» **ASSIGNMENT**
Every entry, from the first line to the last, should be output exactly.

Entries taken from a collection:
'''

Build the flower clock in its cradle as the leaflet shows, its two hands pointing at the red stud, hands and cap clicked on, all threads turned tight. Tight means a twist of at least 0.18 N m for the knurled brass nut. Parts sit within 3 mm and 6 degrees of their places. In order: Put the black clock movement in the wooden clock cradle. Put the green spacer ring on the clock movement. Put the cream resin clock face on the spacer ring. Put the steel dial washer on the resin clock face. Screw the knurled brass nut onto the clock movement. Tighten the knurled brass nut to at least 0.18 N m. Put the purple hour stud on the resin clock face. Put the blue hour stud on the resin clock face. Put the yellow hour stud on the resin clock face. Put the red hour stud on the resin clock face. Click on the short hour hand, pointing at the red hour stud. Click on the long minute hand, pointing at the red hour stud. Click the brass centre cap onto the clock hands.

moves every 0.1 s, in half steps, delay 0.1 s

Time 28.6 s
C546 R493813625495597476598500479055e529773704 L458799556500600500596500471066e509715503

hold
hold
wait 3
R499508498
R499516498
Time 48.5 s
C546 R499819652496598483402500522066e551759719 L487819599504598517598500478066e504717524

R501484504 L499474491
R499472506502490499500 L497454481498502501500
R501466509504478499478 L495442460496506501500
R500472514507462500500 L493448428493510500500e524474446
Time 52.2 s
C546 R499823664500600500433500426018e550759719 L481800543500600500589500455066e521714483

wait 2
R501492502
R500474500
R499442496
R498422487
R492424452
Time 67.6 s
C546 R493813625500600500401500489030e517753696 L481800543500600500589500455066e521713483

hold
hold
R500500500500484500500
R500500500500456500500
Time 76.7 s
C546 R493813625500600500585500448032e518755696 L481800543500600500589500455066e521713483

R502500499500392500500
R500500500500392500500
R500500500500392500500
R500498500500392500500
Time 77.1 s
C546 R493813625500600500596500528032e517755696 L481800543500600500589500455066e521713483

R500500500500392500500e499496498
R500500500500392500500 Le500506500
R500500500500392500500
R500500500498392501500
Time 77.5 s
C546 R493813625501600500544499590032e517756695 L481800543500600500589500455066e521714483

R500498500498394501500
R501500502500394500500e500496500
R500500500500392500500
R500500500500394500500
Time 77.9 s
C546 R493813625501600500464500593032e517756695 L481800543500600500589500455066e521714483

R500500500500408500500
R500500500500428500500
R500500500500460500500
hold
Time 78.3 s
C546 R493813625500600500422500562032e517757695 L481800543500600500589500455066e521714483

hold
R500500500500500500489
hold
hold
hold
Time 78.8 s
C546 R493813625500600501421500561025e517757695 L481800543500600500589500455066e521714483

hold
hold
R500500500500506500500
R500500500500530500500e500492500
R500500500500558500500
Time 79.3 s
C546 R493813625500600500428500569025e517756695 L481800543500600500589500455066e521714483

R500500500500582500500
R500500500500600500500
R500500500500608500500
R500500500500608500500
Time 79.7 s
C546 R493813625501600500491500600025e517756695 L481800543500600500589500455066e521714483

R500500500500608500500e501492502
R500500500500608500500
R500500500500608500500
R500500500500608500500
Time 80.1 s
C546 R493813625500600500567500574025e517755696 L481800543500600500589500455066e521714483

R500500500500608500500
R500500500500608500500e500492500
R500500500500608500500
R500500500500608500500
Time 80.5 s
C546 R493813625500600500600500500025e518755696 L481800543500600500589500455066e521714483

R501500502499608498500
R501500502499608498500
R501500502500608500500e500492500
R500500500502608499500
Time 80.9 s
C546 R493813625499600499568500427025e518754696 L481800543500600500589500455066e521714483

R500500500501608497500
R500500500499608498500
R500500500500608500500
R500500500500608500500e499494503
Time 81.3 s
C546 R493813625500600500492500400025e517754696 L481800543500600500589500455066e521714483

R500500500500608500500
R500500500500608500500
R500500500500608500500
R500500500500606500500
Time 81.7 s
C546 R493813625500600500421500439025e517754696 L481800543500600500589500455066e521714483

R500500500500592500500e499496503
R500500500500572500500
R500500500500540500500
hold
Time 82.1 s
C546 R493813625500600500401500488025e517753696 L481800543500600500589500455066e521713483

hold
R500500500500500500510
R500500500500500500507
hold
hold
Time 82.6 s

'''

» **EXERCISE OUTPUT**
Build the flower clock in its cradle as the leaflet shows, its two hands pointing at the red stud, hands and cap clicked on, all threads turned tight. Tight means a twist of at least 0.18 N m for the knurled brass nut. Parts sit within 3 mm and 6 degrees of their places. In order: Put the black clock movement in the wooden clock cradle. Put the green spacer ring on the clock movement. Put the cream resin clock face on the spacer ring. Put the steel dial washer on the resin clock face. Screw the knurled brass nut onto the clock movement. Tighten the knurled brass nut to at least 0.18 N m. Put the purple hour stud on the resin clock face. Put the blue hour stud on the resin clock face. Put the yellow hour stud on the resin clock face. Put the red hour stud on the resin clock face. Click on the short hour hand, pointing at the red hour stud. Click on the long minute hand, pointing at the red hour stud. Click the brass centre cap onto the clock hands.

moves every 0.1 s, in half steps, delay 0.1 s

Time 28.6 s
C546 R493813625495597476598500479055e529773704 L458799556500600500596500471066e509715503

hold
hold
wait 3
R499508498
R499516498
Time 48.5 s
C546 R499819652496598483402500522066e551759719 L487819599504598517598500478066e504717524

R501484504 L499474491
R499472506502490499500 L497454481498502501500
R501466509504478499478 L495442460496506501500
R500472514507462500500 L493448428493510500500e524474446
Time 52.2 s
C546 R499823664500600500433500426018e550759719 L481800543500600500589500455066e521714483

wait 2
R501492502
R500474500
R499442496
R498422487
R492424452
Time 67.6 s
C546 R493813625500600500401500489030e517753696 L481800543500600500589500455066e521713483

hold
hold
R500500500500484500500
R500500500500456500500
Time 76.7 s
C546 R493813625500600500585500448032e518755696 L481800543500600500589500455066e521713483

R502500499500392500500
R500500500500392500500
R500500500500392500500
R500498500500392500500
Time 77.1 s
C546 R493813625500600500596500528032e517755696 L481800543500600500589500455066e521713483

R500500500500392500500e499496498
R500500500500392500500 Le500506500
R500500500500392500500
R500500500498392501500
Time 77.5 s
C546 R493813625501600500544499590032e517756695 L481800543500600500589500455066e521714483

R500498500498394501500
R501500502500394500500e500496500
R500500500500392500500
R500500500500394500500
Time 77.9 s
C546 R493813625501600500464500593032e517756695 L481800543500600500589500455066e521714483

R500500500500408500500
R500500500500428500500
R500500500500460500500
hold
Time 78.3 s
C546 R493813625500600500422500562032e517757695 L481800543500600500589500455066e521714483

hold
R500500500500500500489
hold
hold
hold
Time 78.8 s
C546 R493813625500600501421500561025e517757695 L481800543500600500589500455066e521714483

hold
hold
R500500500500506500500
R500500500500530500500e500492500
R500500500500558500500
Time 79.3 s
C546 R493813625500600500428500569025e517756695 L481800543500600500589500455066e521714483

R500500500500582500500
R500500500500600500500
R500500500500608500500
R500500500500608500500
Time 79.7 s
C546 R493813625501600500491500600025e517756695 L481800543500600500589500455066e521714483

R500500500500608500500e501492502
R500500500500608500500
R500500500500608500500
R500500500500608500500
Time 80.1 s
C546 R493813625500600500567500574025e517755696 L481800543500600500589500455066e521714483

R500500500500608500500
R500500500500608500500e500492500
R500500500500608500500
R500500500500608500500
Time 80.5 s
C546 R493813625500600500600500500025e518755696 L481800543500600500589500455066e521714483

R501500502499608498500
R501500502499608498500
R501500502500608500500e500492500
R500500500502608499500
Time 80.9 s
C546 R493813625499600499568500427025e518754696 L481800543500600500589500455066e521714483

R500500500501608497500
R500500500499608498500
R500500500500608500500
R500500500500608500500e499494503
Time 81.3 s
C546 R493813625500600500492500400025e517754696 L481800543500600500589500455066e521714483

R500500500500608500500
R500500500500608500500
R500500500500608500500
R500500500500606500500
Time 81.7 s
C546 R493813625500600500421500439025e517754696 L481800543500600500589500455066e521714483

R500500500500592500500e499496503
R500500500500572500500
R500500500500540500500
hold
Time 82.1 s
C546 R493813625500600500401500488025e517753696 L481800543500600500589500455066e521713483

hold
R500500500500500500510
R500500500500500500507
hold
hold
Time 82.6 s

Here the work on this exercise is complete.